VSadov commented 3 months ago

I can take a look, but I think this should be a separate change. The reliability of stress PR changes only test-specific code and would not have effects on actual behavior of apps. The bar to the changes is somewhat lower. We can iterate on that further if we do not like the effects. We would not need specific testcases for that, since it is effectively just test infra changes.

What we have here is a problem with actual behavior of the feature. Ideally the fix is just removing the race, so it is unobservable to the user code, but the change would need a bit more careful. It may use a testcase as well. Perhaps something like https://github.com/dotnet/runtime/issues/104218#issuecomment-2201440026

jkotas commented 3 months ago

I can take a look, but I think this should be a separate change.

Yes, I agree it should be a separate change.

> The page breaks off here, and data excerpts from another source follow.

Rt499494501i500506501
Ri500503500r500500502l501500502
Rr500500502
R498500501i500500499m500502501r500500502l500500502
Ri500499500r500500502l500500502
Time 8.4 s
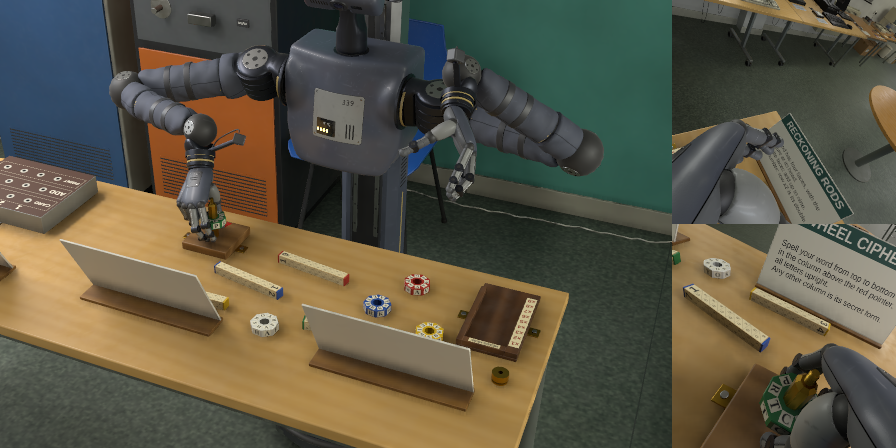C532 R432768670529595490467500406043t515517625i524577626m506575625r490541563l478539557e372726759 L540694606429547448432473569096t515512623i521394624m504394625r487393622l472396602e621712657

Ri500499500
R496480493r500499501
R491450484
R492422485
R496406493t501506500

v-wenyuxu commented 3 months ago

Failed in: runtime-coreclr libraries-jitstress 20240702.1

Failed tests:

net9.0-windows-Release-x86-tailcallstress-Windows.10.Amd64.Open
    - System.Collections.Concurrent.Tests.ConcurrentQueueTests.ReferenceTypes_NulledAfterDequeue
net9.0-windows-Release-x64-no_tiered_compilation-Windows.10.Amd64.Open
    - System.Runtime.Intrinsics.Tests.Vectors.Vector512Tests.Vector512DoubleEqualsNonCanonicalNaNTest
    - System.Runtime.Intrinsics.Tests.Vectors.Vector512Tests.Vector512DoubleEqualsNaNTest

Error message:

 Assert.True() Failure
Expected: True
Actual:   False

Stack trace:

   at System.Collections.Concurrent.Tests.ConcurrentQueueTests.ReferenceTypes_NulledAfterDequeue()
   at System.RuntimeMethodHandle.InvokeMethod(Object target, Void** arguments, Signature sig, Boolean isConstructor)
   at System.Reflection.MethodBaseInvoker.InterpretedInvoke_Method(Object obj, IntPtr* args) in /_/src/coreclr/System.Private.CoreLib/src/System/Reflection/MethodBaseInvoker.CoreCLR.cs:line 36
   at System.Reflection.MethodBaseInvoker.InvokeWithNoArgs(Object obj, BindingFlags invokeAttr) in /_/src/libraries/System.Private.CoreLib/src/System/Reflection/MethodBaseInvoker.cs:line 57
VSadov commented 2 months ago

Here is a complete repro:

using System.Runtime.CompilerServices;

unsafe class KeepAliveNullTest
{
    private static void Main()
    {
        Task.Run(Test);
        Task.Run(Test);
        Task.Run(Test);
        Task.Run(Test);
        Task.Run(Test);
        Task.Run(Test);
        Test();
    }

    private static void Test()
    {
        for (int i = 0; i < 20000000; i++)
        {
            bool finalized = false;
            MakeAndNull(&finalized);
            GC.Collect();
            GC.WaitForPendingFinalizers();
            if (!finalized) Console.WriteLine("FAIL1");
            GC.Collect();
            GC.WaitForPendingFinalizers();
            if (!finalized) Console.WriteLine("FAIL2");
            GC.Collect();
            GC.WaitForPendingFinalizers();
            if (!finalized) Console.WriteLine("FAIL3");
        }
    }

    [MethodImpl(MethodImplOptions.NoInlining)]
    private static void MakeAndNull(bool* flag)
    {
        var deadObj = new TestObject(flag);
        // it's dead here
    }

    public class TestObject
    {
        bool* _flag;

        public TestObject(bool* flag)
        {
            _flag = flag;
        }

        ~TestObject() => *_flag = true;
    }
}

Prints:

FAIL1
FAIL1
FAIL1
FAIL1
FAIL1
FAIL1
FAIL1
FAIL1
FAIL1
FAIL1
FAIL1
FAIL1
FAIL1
FAIL1
FAIL1
FAIL1
FAIL1
FAIL1
FAIL1
FAIL1
FAIL1
FAIL1
VSadov commented 2 months ago

Interesting: this does not repro on 8.0 Core and does not repro on 9.0 NativeAOT I only see this happening on CoreCLR 9.0

It is possible that it is just different timing.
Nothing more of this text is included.